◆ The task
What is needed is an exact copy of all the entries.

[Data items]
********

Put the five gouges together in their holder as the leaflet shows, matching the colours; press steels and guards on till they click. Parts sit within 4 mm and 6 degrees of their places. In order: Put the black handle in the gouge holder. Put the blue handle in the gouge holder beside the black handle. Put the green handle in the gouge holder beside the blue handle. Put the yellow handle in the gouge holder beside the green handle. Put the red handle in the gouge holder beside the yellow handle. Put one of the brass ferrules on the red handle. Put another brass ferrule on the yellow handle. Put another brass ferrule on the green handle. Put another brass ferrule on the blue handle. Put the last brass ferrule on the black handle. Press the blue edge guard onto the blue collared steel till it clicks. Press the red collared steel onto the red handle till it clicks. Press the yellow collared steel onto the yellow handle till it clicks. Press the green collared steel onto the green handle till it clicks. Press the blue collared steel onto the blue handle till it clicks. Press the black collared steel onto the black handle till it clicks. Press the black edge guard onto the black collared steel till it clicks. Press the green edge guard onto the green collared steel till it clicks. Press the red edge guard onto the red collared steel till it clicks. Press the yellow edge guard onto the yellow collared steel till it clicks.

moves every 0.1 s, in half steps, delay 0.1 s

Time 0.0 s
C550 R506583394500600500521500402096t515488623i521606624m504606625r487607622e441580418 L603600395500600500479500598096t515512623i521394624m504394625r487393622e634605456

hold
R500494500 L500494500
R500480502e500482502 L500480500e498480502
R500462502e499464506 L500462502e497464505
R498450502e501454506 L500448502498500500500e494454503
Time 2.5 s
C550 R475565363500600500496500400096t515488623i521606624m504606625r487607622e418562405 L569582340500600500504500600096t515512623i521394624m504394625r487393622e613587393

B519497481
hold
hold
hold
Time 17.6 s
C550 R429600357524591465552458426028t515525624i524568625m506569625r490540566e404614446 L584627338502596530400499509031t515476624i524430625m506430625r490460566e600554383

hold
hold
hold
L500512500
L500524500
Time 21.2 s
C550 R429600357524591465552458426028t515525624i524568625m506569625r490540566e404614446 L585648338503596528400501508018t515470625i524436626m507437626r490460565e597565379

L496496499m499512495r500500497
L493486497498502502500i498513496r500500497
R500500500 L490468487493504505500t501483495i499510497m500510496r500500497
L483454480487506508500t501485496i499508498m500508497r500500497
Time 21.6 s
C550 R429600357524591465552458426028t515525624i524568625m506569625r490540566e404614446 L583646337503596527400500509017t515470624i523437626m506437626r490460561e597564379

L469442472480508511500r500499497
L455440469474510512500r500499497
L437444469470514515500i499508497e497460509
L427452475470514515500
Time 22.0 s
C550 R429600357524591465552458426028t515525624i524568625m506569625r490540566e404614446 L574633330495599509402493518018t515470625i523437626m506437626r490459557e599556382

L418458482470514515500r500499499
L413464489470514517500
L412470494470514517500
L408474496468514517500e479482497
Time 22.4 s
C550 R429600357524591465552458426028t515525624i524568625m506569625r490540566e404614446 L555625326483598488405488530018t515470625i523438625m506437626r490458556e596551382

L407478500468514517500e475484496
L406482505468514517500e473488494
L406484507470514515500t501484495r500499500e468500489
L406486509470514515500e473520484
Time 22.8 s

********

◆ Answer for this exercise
Put the five gouges together in their holder as the leaflet shows, matching the colours; press steels and guards on till they click. Parts sit within 4 mm and 6 degrees of their places. In order: Put the black handle in the gouge holder. Put the blue handle in the gouge holder beside the black handle. Put the green handle in the gouge holder beside the blue handle. Put the yellow handle in the gouge holder beside the green handle. Put the red handle in the gouge holder beside the yellow handle. Put one of the brass ferrules on the red handle. Put another brass ferrule on the yellow handle. Put another brass ferrule on the green handle. Put another brass ferrule on the blue handle. Put the last brass ferrule on the black handle. Press the blue edge guard onto the blue collared steel till it clicks. Press the red collared steel onto the red handle till it clicks. Press the yellow collared steel onto the yellow handle till it clicks. Press the green collared steel onto the green handle till it clicks. Press the blue collared steel onto the blue handle till it clicks. Press the black collared steel onto the black handle till it clicks. Press the black edge guard onto the black collared steel till it clicks. Press the green edge guard onto the green collared steel till it clicks. Press the red edge guard onto the red collared steel till it clicks. Press the yellow edge guard onto the yellow collared steel till it clicks.

moves every 0.1 s, in half steps, delay 0.1 s

Time 0.0 s
C550 R506583394500600500521500402096t515488623i521606624m504606625r487607622e441580418 L603600395500600500479500598096t515512623i521394624m504394625r487393622e634605456

hold
R500494500 L500494500
R500480502e500482502 L500480500e498480502
R500462502e499464506 L500462502e497464505
R498450502e501454506 L500448502498500500500e494454503
Time 2.5 s
C550 R475565363500600500496500400096t515488623i521606624m504606625r487607622e418562405 L569582340500600500504500600096t515512623i521394624m504394625r487393622e613587393

B519497481
hold
hold
hold
Time 17.6 s
C550 R429600357524591465552458426028t515525624i524568625m506569625r490540566e404614446 L584627338502596530400499509031t515476624i524430625m506430625r490460566e600554383

hold
hold
hold
L500512500
L500524500
Time 21.2 s
C550 R429600357524591465552458426028t515525624i524568625m506569625r490540566e404614446 L585648338503596528400501508018t515470625i524436626m507437626r490460565e597565379

L496496499m499512495r500500497
L493486497498502502500i498513496r500500497
R500500500 L490468487493504505500t501483495i499510497m500510496r500500497
L483454480487506508500t501485496i499508498m500508497r500500497
Time 21.6 s
C550 R429600357524591465552458426028t515525624i524568625m506569625r490540566e404614446 L583646337503596527400500509017t515470624i523437626m506437626r490460561e597564379

L469442472480508511500r500499497
L455440469474510512500r500499497
L437444469470514515500i499508497e497460509
L427452475470514515500
Time 22.0 s
C550 R429600357524591465552458426028t515525624i524568625m506569625r490540566e404614446 L574633330495599509402493518018t515470625i523437626m506437626r490459557e599556382

L418458482470514515500r500499499
L413464489470514517500
L412470494470514517500
L408474496468514517500e479482497
Time 22.4 s
C550 R429600357524591465552458426028t515525624i524568625m506569625r490540566e404614446 L555625326483598488405488530018t515470625i523438625m506437626r490458556e596551382

L407478500468514517500e475484496
L406482505468514517500e473488494
L406484507470514515500t501484495r500499500e468500489
L406486509470514515500e473520484
Time 22.8 s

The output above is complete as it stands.